As Ken resets the net, Ron hoses down the fish with seawater, then the gear again goes over the stern. Tom takes the wheel, and off we go once more.

Eight-thirty:
In a single motion, each sternman swings his fishpick (a sawed-off broomhandle with a nail through one end) into a fish, mentally grades it, and flips it into the appropriate crate.

Bottomfish tend toward the primitive and primeval. It’s as if the net had scooped up a big dipper of antediluvian broth and poured it over the deck. The old-world cartographers who mapped the unknown western ocean and inscribed on their charts “Here be strange beasts” might have had groundfish in mind. Take the flounder: this fossil imprint of a fish, rarely more than an inch or so thick but often fourteen inches long, spends a lifetime lying on its left side; consequently, the left side becomes a kind of belly. And that’s good, because the flounder is so flat (hence the name “flatfish”) it has no belly worth talking about. When born, the flounder has eyes positioned normally. But soon the left eye migrates to the “top” so that the right side carries both eyes, and the mouth pivots in order to open and close horizontally as mouths do. The new bottomside loses its gray pigment of camouflage and turns fish-belly white.

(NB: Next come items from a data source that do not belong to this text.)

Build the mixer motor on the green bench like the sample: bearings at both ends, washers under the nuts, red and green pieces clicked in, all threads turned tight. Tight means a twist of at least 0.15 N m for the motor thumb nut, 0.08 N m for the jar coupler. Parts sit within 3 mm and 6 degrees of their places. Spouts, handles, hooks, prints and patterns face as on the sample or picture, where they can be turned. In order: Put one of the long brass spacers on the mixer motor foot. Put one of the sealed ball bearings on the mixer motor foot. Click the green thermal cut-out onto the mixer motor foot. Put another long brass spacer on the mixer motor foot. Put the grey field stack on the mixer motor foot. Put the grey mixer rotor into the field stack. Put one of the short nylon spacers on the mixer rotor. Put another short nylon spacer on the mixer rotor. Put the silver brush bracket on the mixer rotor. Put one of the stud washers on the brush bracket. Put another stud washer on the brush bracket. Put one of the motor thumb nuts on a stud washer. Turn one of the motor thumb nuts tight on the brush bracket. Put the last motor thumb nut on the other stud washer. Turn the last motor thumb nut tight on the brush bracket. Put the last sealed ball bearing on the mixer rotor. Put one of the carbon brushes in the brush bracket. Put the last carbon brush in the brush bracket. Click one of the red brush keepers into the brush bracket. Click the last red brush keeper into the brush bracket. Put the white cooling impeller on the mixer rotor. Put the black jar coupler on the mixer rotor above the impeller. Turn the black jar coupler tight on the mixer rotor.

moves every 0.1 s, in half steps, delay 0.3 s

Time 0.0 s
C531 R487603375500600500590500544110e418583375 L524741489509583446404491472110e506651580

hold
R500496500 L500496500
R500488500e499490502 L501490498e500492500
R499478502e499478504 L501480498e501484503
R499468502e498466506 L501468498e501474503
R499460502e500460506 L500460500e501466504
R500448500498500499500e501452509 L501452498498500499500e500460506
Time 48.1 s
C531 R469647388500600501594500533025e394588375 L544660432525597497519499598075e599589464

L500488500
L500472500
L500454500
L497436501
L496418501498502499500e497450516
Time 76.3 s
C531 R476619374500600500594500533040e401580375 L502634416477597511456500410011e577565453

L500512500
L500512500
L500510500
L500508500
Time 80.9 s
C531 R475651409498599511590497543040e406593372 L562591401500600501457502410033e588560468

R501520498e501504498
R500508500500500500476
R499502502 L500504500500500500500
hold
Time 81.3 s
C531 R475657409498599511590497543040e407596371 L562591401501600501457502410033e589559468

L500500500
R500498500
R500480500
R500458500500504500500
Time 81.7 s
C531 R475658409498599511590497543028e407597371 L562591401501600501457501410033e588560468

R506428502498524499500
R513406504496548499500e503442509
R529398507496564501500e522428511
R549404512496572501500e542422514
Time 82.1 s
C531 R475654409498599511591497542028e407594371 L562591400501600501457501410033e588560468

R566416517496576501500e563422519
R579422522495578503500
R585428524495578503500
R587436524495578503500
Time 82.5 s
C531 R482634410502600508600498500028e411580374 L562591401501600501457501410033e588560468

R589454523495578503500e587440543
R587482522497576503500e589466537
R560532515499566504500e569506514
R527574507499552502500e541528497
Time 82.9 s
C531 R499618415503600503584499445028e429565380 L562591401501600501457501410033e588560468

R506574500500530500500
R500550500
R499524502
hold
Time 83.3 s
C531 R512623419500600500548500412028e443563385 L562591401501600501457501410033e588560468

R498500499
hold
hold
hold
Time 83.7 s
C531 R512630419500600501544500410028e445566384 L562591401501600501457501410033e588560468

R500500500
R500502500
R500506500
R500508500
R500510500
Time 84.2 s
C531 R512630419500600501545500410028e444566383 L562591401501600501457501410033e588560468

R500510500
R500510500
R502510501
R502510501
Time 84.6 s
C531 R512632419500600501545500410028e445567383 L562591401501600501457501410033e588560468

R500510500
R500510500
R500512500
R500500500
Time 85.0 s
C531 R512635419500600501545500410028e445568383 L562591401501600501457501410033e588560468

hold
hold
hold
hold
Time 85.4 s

Even more primordial is the monkfish, also called the “goosefish” and “angler fish”—the latter name deriving from the flexible spine tipped with a fishtail-shaped appendage that the creature dangles in front of its mouth. When a smaller something swims in to eat the “bait,” the monkfish gulps hugely to swallow whatever is near. The death-trap mouth is a cavernous thing, full not so much of spiky teeth as stalagmites and stalactites. But more: around the top half of the body are strange growths of skin resembling sea plants that give a resting monkfish the look of an old weedy stone. Under the mouth, where the pectoral fins should be, are two little finny, clawed hands that it uses to scrape out a depression to hunt from. If you’ve ever seen
Creature from the Black Lagoon,
then you have an idea of a monkfish.